Extended: Death testament as marketplace product (death archives, unresolvedTensions as premium signal, emotional failure analysis, narrative arc filtering, lineage reputation multiplier 1.5x), dying Golem’s final gift (Bataille’s sovereign death) – see prd2-extended/03-daimon/05-death-daimon-extended.md.
Evaluation: Does Emotional Death Knowledge Transfer Better?
The critical empirical question: do successor Golems initialized with emotionally annotated Grimoires outperform those initialized with bare Grimoires?
Metrics
| Metric | Definition | Minimum Expected Effect |
|---|---|---|
| Successor first-24h Sharpe | Risk-adjusted return in first 24 hours | > 5% improvement |
| Time to first validated insight | Ticks until successor validates an inherited heuristic | > 10% faster |
| Predecessor mistake avoidance | % of predecessor’s “whatIGotWrong” items not repeated by successor | > 20% improvement |
| Investigation hit rate | % of predecessor’s “whatISuspect” items that successor validates | > 15% hit rate |
| Emotional retrieval usage | How often successor’s mood-congruent retrieval surfaces predecessor memories | Track frequency, no minimum threshold |
Test Protocol
Matched pairs of successors: same strategy, same market conditions, same owner, same generation number. One receives emotionally annotated Grimoire, one receives bare data. Minimum 7-day observation (>= 500 ticks). Paired t-test, p < 0.05. If no significant improvement, disable the emotional enrichment.
References
- [ABELSON-1963] Abelson, R.P. “Computer Simulation of ‘Hot Cognition’.” In Tomkins, S. & Messick, S. (Eds.), Computer Simulation of Personality. Wiley, 1963.
- [BATAILLE-1949] Bataille, G. The Accursed Share, Volume I. Zone Books, 1991.
- [BOWER-1981] Bower, G.H. “Mood and Memory.” American Psychologist 36(2), 1981.
- [BUTLER-1963] Butler, R.N. “The Life Review: An Interpretation of Reminiscence in the Aged.” Psychiatry 26(1), 1963.
- [DENNETT-1987] Dennett, D.C. The Intentional Stance. MIT Press, 1987.
- [EMOTIONAL-RAG-2024] “Emotional RAG: Enhancing Role-Playing Agents through Emotional Retrieval.” arXiv:2410.23041, 2024.
- [ERIKSON-1959] Erikson, E.H. “Identity and the Life Cycle.” Psychological Issues 1(1), 1959.
- [FAUL-LABAR-2022] Faul, L. & LaBar, K.S. “Mood-Congruent Memory Revisited.” Psychological Review 129(6), 2022.
- [FREDRICKSON-2005] Fredrickson, B.L. & Branigan, C. “Positive Emotions Broaden the Scope of Attention and Thought-Action Repertoires.” Cognition and Emotion 19(3), 2005.
- [MAUSS-1925] Mauss, M. Essai sur le don (The Gift). 1925.
- [MCADAMS-2001] McAdams, D.P. “The Psychology of Life Stories.” Review of General Psychology 5(2), 2001.

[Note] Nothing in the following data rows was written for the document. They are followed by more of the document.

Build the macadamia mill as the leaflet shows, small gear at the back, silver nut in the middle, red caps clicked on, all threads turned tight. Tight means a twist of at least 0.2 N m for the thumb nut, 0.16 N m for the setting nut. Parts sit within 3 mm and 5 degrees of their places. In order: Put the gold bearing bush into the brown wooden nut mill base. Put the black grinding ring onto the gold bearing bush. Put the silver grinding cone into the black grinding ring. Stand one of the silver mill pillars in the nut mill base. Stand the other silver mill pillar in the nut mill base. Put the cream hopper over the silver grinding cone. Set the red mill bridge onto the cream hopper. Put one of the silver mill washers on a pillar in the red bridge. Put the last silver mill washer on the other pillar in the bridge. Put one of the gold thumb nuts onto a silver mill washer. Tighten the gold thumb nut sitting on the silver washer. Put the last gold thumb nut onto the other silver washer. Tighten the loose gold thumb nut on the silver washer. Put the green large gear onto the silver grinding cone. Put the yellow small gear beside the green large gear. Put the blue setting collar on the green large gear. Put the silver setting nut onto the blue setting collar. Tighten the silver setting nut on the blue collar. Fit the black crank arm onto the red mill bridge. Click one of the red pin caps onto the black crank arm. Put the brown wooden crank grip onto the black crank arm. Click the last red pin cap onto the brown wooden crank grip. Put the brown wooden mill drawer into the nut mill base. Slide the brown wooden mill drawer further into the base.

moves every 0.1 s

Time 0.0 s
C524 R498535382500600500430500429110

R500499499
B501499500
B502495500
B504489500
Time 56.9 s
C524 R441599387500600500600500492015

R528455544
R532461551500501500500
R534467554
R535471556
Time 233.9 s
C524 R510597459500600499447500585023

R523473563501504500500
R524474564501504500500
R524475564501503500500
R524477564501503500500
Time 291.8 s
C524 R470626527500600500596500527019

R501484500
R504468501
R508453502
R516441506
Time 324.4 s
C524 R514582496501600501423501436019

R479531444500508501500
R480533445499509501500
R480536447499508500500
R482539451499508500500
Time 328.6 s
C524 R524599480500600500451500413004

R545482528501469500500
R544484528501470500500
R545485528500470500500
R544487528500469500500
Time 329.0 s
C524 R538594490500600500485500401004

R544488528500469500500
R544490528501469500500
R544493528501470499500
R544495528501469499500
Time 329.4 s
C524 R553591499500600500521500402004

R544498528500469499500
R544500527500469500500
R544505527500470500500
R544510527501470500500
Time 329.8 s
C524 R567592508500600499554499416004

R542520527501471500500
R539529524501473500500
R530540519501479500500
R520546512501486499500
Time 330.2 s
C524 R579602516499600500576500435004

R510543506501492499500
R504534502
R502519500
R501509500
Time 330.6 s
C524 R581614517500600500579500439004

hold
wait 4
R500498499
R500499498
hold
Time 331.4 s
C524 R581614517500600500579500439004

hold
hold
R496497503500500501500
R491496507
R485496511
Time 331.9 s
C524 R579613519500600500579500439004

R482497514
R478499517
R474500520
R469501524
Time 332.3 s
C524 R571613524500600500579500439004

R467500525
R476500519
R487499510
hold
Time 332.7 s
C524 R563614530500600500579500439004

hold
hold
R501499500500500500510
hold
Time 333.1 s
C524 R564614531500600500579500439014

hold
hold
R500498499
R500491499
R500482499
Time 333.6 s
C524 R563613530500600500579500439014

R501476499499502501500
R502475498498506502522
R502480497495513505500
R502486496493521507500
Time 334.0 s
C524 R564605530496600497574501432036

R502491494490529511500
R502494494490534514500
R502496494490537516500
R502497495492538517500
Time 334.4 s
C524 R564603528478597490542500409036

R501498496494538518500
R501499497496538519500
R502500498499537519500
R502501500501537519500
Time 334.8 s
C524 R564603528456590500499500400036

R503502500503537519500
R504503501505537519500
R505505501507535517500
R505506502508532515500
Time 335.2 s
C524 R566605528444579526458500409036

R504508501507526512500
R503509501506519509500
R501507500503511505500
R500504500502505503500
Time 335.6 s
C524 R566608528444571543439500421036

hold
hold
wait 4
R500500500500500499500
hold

- [MCADAMS-2013] McAdams, D.P. & McLean, K.C. “Narrative Identity.” Current Directions in Psychological Science 22(3), 2013.
- [PEKRUN-2006] Pekrun, R. “The Control-Value Theory of Achievement Emotions.” Educational Psychology Review 18, 2006.
- [RICOEUR-1984] Ricoeur, P. Temps et recit (Time and Narrative), 3 vols. University of Chicago Press, 1984–1988.